Oded Oron (PhD, International Studies, 2018) was a graduate student and journalist in Israel when he witnessed a massive protest in Tel Aviv’s city center in 2014. More than 40,000 asylum-seeking migrants from Eritrea and Sudan had gathered to protest their treatment in Israel. Oron was moved by the event.

“It was one of the most high profile, efficiently coordinated protests in the country’s history, period,” recalls Oron. “It was incredible to watch and witness. I wanted to understand why and how asylum-seeking migrants with no rights or connections were able to coordinate something so remarkable and efficiently run.”

"I wanted to understand why and how asylum-seeking migrants with no rights or connections were able to coordinate something so remarkable and efficiently run,” Oded Oron says of the 2014 protest. 

To explore that question, Oron came to the University of Washington, joining the second cohort of a new PhD program in the Jackson School of International Studies in 2014. Oron was drawn to the UW by the expertise of its faculty, especially Jackson School professors Joel Migdal and Kathie Friedman and political science professor Michael McCann. Migdal has extensive knowledge of Israeli history and politics, Friedman is an expert on forced migration, and McCann’s areas of expertise include social movements, protests, and collective action — all topics germane to Oron’s research on asylum seekers in Israel.
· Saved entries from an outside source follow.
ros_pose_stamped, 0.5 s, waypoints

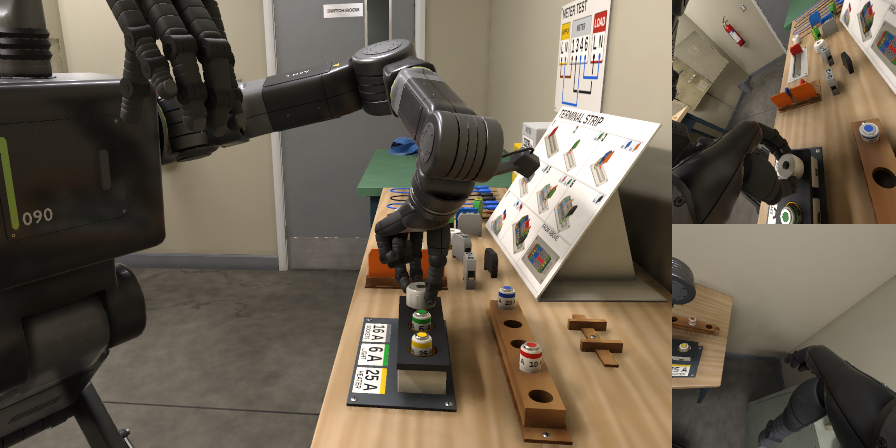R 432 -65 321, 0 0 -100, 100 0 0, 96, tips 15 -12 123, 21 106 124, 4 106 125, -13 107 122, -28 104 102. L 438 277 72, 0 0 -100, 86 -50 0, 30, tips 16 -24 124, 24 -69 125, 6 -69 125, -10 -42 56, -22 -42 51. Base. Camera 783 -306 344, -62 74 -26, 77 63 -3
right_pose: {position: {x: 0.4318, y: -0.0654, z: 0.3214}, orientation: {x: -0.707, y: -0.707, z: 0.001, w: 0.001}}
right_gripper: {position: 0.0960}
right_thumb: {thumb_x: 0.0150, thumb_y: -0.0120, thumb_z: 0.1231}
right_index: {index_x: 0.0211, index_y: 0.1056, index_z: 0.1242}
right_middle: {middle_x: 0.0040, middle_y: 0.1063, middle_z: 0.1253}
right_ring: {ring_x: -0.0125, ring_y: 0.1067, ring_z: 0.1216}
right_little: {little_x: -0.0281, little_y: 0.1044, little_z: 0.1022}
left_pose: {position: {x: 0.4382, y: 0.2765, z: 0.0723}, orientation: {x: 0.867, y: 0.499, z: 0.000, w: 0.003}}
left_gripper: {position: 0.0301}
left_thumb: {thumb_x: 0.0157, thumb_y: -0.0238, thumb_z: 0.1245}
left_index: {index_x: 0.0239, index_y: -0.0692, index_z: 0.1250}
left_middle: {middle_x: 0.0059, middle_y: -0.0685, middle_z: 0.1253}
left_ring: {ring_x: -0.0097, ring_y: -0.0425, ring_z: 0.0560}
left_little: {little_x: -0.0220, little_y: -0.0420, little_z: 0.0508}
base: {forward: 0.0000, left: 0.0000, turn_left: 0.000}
Asylum is a fairly new phenomenon in Israel. In the 30 years prior to 2005, the country received approximately 5,000 asylum applications — an average of 170 each year. After 2005 that number skyrocketed, as displaced Eritreans and Sudanese entered through the border between Egypt and Israel. About 64,000 asylum seekers had arrived by 2012.

“It’s something the country was not prepared for in any way,” says Oron. “The immigration authorities were overwhelmed by the sheer numbers, and the government saw the new arrivals as a serious threat to security and stability. Rather than give the asylum seekers a fair chance to plead their asylum requests, the government labeled them as illegal jobseekers, infiltrators, disease carrying, and rapists who were undermining the Jewish state.”

They’ve been through hell and back and made time to share their journey and most intimate experiences with me.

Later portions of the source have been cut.